А Ромыч с Валентином, не имея возможности долго задерживаться, бегом пробежались по информационному табло, да и со знаковым видом переглянулись между собой. – Какой молодец. И носки с ботинками ещё для себя не нашёл, а сразу искать себя. – Усмехнулся Ромыч, с профессиональной точкой зрения посмотрев на табло именно туда, куда смотрел бродяга – он, с проецировав направление его взгляда, в момент вычислил, на что он там смотрел. А смотрел он на вывеску с обозначением редакции газеты, размещённой в этом деловом центре.
При этом и Валентин не остался в стороне от этих, наконец-то, разумных размышлений Ромыча, в которые он внёс от себя и про себя немного драйва и интриги.
– Уважаемая редакция, надежда только на вас, – это потому, что я человек либеральных жизненных устоев и принципов, и мне противен подход к делу моего установления путём обращения в правоохранительные органы (я их на дух не переношу, как и они меня), – найдите меня, я потерялся в этом мире полном соблазнов! – Заскочив в редакцию на всём ходу, так себя громко обозначил бродяга по надуманному Валентином. А когда к нему со всем вниманием отнеслись люди из редакции, то они по его босиком ногам утвердились в том, что в его словах есть своя правда.
Правда люди из редакции все люди большой стойкости к новостям, – они ежедневно с ними не только сталкиваются, а это их работа делать и освещать новости, и у них выработался свой иммунитет к ним: они безнравственно бессердечны, – и они, а в частности редактор газеты, с долей иронии смотрит в упор на грязные ноги этого очередного проходимца, наверняка решившего их как-то обдурить, да и с откровенным пренебрежением к простой обходительности и само собой к деловой этике (он не совсем деловой человек и ему не по карману так себя вести), не просто интересуется у этого, в его глазах точно проходимца, а прямо намекает ему на некоторые его особенности своего поведения, которые обычно и приводят поутру вот таких как он невоздержанных людей в такое раздетое состояние.
– И на что вы такое соблазнились, чтобы так сейчас эффектно выглядеть? – И редактор газеты, как бы не пытался своей иронией подчеркнуть свой интерес к такому состоянию проходимца, он всё равно не смог ею прикрыть стоявшую в его глазах зависть к такому своеволию и безрассудству мысли проходимца, который в отличие от него смог себе всё это позволить, а вот он не смог, зажатый всеми своими обстоятельствами жизни приличного, с кредитами человека, удерживающих его в рамках благопристойного гражданина и отца семейства.

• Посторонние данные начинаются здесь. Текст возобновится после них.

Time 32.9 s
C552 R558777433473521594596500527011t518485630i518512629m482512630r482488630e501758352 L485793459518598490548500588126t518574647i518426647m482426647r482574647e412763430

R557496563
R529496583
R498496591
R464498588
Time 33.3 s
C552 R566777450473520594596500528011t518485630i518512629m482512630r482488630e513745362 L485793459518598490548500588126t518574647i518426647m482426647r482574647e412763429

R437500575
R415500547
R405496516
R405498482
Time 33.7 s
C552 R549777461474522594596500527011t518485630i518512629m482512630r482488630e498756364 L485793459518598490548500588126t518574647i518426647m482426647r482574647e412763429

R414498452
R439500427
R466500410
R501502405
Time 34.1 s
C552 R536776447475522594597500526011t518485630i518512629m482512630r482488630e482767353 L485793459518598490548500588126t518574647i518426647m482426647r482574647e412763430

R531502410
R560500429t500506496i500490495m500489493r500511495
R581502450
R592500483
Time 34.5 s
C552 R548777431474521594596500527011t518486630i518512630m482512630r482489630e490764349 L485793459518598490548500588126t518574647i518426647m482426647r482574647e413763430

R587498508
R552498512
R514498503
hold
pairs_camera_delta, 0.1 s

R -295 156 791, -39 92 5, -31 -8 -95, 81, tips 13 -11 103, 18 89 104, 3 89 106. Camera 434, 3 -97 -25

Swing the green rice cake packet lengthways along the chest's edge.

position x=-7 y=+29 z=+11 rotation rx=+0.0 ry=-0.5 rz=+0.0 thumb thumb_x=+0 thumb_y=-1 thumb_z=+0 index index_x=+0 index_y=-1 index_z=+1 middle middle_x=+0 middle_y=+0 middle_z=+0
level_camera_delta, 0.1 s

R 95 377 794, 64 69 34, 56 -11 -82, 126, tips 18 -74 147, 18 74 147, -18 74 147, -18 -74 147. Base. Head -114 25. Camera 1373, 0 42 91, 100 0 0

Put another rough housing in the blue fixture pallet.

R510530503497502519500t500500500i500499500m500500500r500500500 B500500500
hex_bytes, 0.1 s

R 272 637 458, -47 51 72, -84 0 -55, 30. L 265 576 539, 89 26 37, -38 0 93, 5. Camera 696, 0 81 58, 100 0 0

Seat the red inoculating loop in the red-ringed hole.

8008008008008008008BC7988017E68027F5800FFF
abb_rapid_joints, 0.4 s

А проходимец в своей манере поведения, и он ничего такого саркастического в редакторе газеты не замечает, а искренне надеясь на то, что его доводы отчаяния будут приняты во внимание, начинает тут размышлять вслух о том, что с ним приключилось и могло привести к вот таким последствиям. – Возможно, я на что-то такое удивительное соблазнился, – а такое вполне вероятно, как я по себе чувствую: всё меня вокруг соблазняет, – и в результате стал жертвой своей любознательности, и никак иначе. – Достаточно смело так к осмыслению себя подошёл проходимец. Что не может не вызвать уважения у того же редактора. А он, между прочим, тоже живёт в таком же, полном соблазне мире, и каждый день сталкивается на своём пути с размышлениями по этому поводу. – Соблазниться что ль хоть раз в жизни с корректором Анжелой, или на худой конец с уборщицей бабой Зиной.
Но редактор всё это и в том числе тот один, даже для него невероятной мысли соблазн, держит про себя, стиснув зубы, и не спешит распускать слюни и руки в сторону корректора Анжелы, даже тогда, когда всё этому способствует, и тем самым показывает себя человеком стойких убеждений и гражданской грамотности. Так что у него определённо сложилось предвзятое отношение к этому баламуту мысли, проходимцу, кто себя ни в чём не сдерживает, а потом бежит к нему ещё жаловаться.
– Да была бы моя воля! – а дальше звучит многоточие, очень страшное своей недоговорённостью и мыслями редактора. Который, как человек только про себя волевой, конечно, умолчал до какого греха могла бы довести его воля, и он дабы быть корректным с этим проходимцем, зашифровано тому, через вопрос: «А где всё-таки ваши носки? И как вам без них, не дует?», указал в сторону дверей. И пока проходимец соображал, что всё это может значит, и на самом ли деле тут за его здоровье беспокоятся, он был выведен охраной под рученьки вон отседова.